Gremlin’s new GPU experiment lets you test your GPU-based workloads and discover failure modes before they impact your users. You can stress your GPU by consuming compute capacity on hosts, containers, and Kubernetes resources. For more thorough stress testing, you can use Scenarios to run this experiment in parallel with others, such as system-level CPU, memory, or network experiments.
“With the rise of Large Language Models (LLMs)—Megascale, LLaMa, Gemini, GPT4—ML training shifted the scale of a single training job from tens to tens of thousands…At such scale, failures are not a matter of if, but a matter of when.” - Fundamental AI Research (FAIR) Team, Meta
Learn more in our documentation.
All new AWS workflow
Effortlessly onboard your AWS-based services
Gremlin can now automatically discover services running on AWS! Gremlin can already leverage your CloudWatch metrics for Health Checks, and we’ve expanded on this integration to include services.
Gremlin uses your Elastic Load Balancers (ELBs) to detect service routes and can automatically translate these into Gremlin services for running reliability tests. You don’t need to manually define the services yourself or add annotations to your manifests when using EKS. Just deploy the Gremlin agent, grant Gremlin IAM access, and choose which services you want to test in just a few clicks.
Check out our new quick-start guide!
Accurately monitor your services without setting up an observability tool
Along with our new onboarding flow, we also introduced Intelligent Health Checks, a way for Gremlin to create and configure Health Checks for you automatically. Health Checks are how Gremlin tracks the health of your services before, during, and after reliability testing. Normally, Health Checks require you to have a pre-existing monitoring or observability tool set up. With Intelligent Health Checks, all you need to do is click on a box, and we’ll create these checks for you.
Once you create a service from an ELB, just go to its settings and click the check box to enable Intelligent Health Checks. Gremlin will find three of the service’s metrics—throughput, latency, and error rate—and monitor these metrics to understand your service’s baseline performance.

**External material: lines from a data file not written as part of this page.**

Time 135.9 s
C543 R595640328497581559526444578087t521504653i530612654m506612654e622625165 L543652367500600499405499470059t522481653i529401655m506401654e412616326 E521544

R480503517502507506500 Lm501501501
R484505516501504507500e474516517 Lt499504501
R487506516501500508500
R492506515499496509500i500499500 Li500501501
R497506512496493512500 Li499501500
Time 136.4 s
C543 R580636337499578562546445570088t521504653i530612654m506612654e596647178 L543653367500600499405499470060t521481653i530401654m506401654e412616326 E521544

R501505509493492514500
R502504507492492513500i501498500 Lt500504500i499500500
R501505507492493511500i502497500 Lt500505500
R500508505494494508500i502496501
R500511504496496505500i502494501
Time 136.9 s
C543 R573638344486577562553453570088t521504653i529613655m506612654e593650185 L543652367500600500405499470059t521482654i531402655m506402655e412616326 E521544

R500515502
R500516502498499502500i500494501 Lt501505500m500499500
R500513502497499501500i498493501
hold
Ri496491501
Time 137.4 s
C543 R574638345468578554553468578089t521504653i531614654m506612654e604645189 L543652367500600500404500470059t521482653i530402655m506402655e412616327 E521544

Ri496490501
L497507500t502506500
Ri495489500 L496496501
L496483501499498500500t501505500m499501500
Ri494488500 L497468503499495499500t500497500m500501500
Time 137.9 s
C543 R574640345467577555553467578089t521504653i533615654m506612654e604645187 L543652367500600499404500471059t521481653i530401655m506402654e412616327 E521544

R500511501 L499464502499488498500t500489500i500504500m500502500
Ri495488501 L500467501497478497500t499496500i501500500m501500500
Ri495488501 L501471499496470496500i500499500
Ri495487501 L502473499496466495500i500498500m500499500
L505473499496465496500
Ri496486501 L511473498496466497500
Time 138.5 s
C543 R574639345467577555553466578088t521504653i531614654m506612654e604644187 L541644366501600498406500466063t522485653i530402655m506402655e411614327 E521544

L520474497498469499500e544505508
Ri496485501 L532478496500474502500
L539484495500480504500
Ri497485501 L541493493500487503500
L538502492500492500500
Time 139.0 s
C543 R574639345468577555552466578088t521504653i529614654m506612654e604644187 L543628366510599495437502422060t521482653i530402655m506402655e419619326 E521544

When you run a reliability test, Gremlin continuously compares each metric’s current levels against its baseline to determine whether the service is healthy. If they’re significantly different, Gremlin halts the test and returns your service to normal operation.
Uncover more reliability risks
As part of our work on making AWS more seamlessly integrated into Gremlin, we’ve added three new AWS-specific Detected Risks to help ensure that your AWS workloads are redundant and accident-resistant:
- Availability zone redundancy checks if an Application, Network, or Gateway load balancer is mapped to multiple availability zones.
- Cross-zone load balancing checks whether you have cross-zone load balancing enabled on this service, improving your application’s ability to handle the loss of one or more instances.
- Deletion protection checks that your load balancer has the “deletion protection” flag enabled to avoid accidental deletion.
Ensure your services are cloud-optimized
Cloud providers often publish guidance on building applications that fully utilize the platform’s features. These “Well-Architected Frameworks” offer recommendations but sometimes lack concrete steps for engineers to follow.
To help with this, we created a brand new test suite: the Well-Architected Cloud Test Suite. This suite lets you test and govern to cloud reliability principles and best practices. This suite also adds two new reliability tests: Disk I/O, which tests whether your services can tolerate a drop in input/output operations per second (IOPS); and DNS, which tests whether your services can successfully failover to a secondary DNS provider.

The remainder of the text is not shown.